Resource-based view is a tool for strategy development that analyses the resources of a company to determine the competitive advantage of the business. Competitive advantage particularly refers to the edge that a company has over its competitors (Lockett, Thompson, and Morgenstern, 2009). The RBV considers the characteristics of the company resources. To attain a competitive advantage, a business should strive to have resources that are valuable, rare, inimitable, and organized (VRION) (Lockett et al., 2009). Resources that are valuable decrease production costs and increase differentiation, hence augmenting their value to customers. Resources that are rare are those that only a very small number of firms or one company possesses. Inimitable resources are difficult to replicate and unique to a given firm. Finally, a company’s resources should be well-organized. However, the organization trait is sometimes replaced by non-substitutability, changing the acronym to VRIN. Resources that are non-substitutable are those that cannot be easily substituted by the competitors of a company.
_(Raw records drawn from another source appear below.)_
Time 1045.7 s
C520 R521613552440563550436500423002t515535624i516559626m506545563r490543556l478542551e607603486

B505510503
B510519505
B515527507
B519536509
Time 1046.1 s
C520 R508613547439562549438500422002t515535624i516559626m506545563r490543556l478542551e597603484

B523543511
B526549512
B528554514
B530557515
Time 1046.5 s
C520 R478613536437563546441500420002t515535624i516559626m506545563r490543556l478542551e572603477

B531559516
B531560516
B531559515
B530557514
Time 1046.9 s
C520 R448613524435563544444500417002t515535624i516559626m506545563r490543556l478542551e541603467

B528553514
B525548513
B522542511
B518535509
Examples of resources that possess the VRIN or VRIO attributes include experience, brand equity, reputation, and intellectual property. While each of the attributes is beneficial individually, a resource has to possess all the attributes so as to contribute to the competitive advantage of a company (Lockett et al., 2009). A company that has resources that satisfy all the VRIN or VRIO attributes will realize long-term competitive advantage. Therefore, by examining the resources available in different areas including current prices, marketing strategy, employee satisfaction and retention and the current website, a business is able to develop effective strategies for growth and survival.